My wife and I are now expecting our first child, a daughter. We’re by turns excited and apprehensive about becoming parents. I am determined not to visit the sins of the (grand-)parents upon the children. I hope that we will be able to provide a loving environment, with structure but without dogmatic rigidity. I hope that her life will be free of constant superstition, yet bathed in the numinous and magical. I hope she will be able to make moral judgements without recourse to a cosmic Moral Judgement, and love nature without invocation of The Goddess. Perhaps things will not all work out as we wish, but I hope they do, and refuse to fear that they will not, even though they may not. This is my decision and my choice.

I spent my entire childhood living under superstition and the constant, background fear it engenders. This has cast a long shadow from my childhood across the rest of my life. With the starting of our family, it’s well past time to put this firmly behind me and take responsibility for myself and my future with my family. Religion isn’t a safety-net, it’s a spider’s web, a phantasm of our own making. This is why I am an atheist.

Matthew Pocock
United Kingdom

Comments

  1. Lofty says

    That is one powerful spell you have broken. Congrats on making it out into the real world!

  2. machintelligence says

    I agree. Congratulations on your ability to make reason triumph over such powerful indoctrination. Most people never realize that faith is just gullibility, dressed up in its Sunday best.

  3. latsot says

    Hi Matthew, all nicely put.

    I think I might know you from a university in the north, in which case hi.

  4. says

    “Religion isn’t a safety-net, it’s a spider’s web, a phantasm of our own making.”

    Is that a genuine Matthew Pocock? Because it’s brilliant. Well done.

  5. Gnu Atheist says

    Hi Matt,

    Loved your piece!

    But, please fix something for me. I apologize for being a nitpicker, but you did it 4 times. You write “where” when you mean “were”. Where, of course, refers to a time or place. Were is a past, subjective tense of the verb to be. “Where were you guys last Sunday?” “We were at the American Atheists convention.”

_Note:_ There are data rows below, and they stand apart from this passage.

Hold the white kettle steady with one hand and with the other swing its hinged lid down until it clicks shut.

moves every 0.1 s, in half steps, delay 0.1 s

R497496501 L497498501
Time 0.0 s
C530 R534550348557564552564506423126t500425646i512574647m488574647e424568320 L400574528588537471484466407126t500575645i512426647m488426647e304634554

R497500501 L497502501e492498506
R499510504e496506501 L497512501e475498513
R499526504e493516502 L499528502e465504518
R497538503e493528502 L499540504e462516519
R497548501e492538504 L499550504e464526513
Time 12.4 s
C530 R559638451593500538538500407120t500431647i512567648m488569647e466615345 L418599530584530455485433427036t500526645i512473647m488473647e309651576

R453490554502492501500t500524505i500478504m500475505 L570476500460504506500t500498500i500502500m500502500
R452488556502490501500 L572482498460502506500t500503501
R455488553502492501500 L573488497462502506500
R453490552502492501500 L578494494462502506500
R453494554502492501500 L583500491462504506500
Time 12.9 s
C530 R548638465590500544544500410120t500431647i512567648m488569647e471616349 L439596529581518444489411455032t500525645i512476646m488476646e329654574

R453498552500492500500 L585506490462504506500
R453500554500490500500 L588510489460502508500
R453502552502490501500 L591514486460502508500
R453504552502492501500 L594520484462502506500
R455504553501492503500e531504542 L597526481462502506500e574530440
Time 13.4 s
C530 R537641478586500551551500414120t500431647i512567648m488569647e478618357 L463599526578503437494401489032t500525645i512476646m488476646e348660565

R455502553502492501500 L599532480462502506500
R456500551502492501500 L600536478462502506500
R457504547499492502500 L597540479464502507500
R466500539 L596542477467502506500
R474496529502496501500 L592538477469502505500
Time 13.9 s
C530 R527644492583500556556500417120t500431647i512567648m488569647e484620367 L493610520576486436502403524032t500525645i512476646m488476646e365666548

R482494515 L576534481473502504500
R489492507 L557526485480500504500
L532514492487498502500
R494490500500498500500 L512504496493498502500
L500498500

    Thanks! And, you’re going to be a great Dad.

    Bob

  6. chrisv says

    Ask any fly caught in such a web…it is not easy to get out. You did it. Now, fly away. To the light.

  7. charlesdavies says

    Jeezus those Xtians are iggerent.
    Imagine trying to find Beetles records to burn in a time when the biggest bad influence on the morality of the world was obviously “The Beatles”, pshaw.
    And in my opinion ,the maniac did shoot the wrong Beatle, but doesn’t that mean that we may all get a molecule of ex-John Lennon, sometime, maybe?
    Even the Xtians?

  8. chrisdoring says

    That was very interesting, well spoken and moving. A long journey indeed. I commend you coming through the other side of such intense indoctrination. Thank you for sharing your story!

  9. robster says

    These “Why I’m an atheist” stories are great. For a change and to perhaps add some more “entertainment” could PZ consider a series on “why I believe in childish nonsense”? The atheist stories are all common sense and indicate a degree of intelligence, whereas stories about being sucked into the fraudulent vacuum that is faith would be good for a giggle. They could also act as a warning to people that maybe exposed to religious nonsense/indoctrination and help them prepare for the onslaught of brainless stupidity and prepare to kick it in the bum. It’s something that we could all laugh at and helping people laugh can’t be a bad thing.

  10. claremilner says

    I can understand your anger at the manipulation of thoughts and feelings. I can handle relaxation, what gets me are the motivational speakers. They are too close to evangelical preachers and I experience that “get out of my head” anger.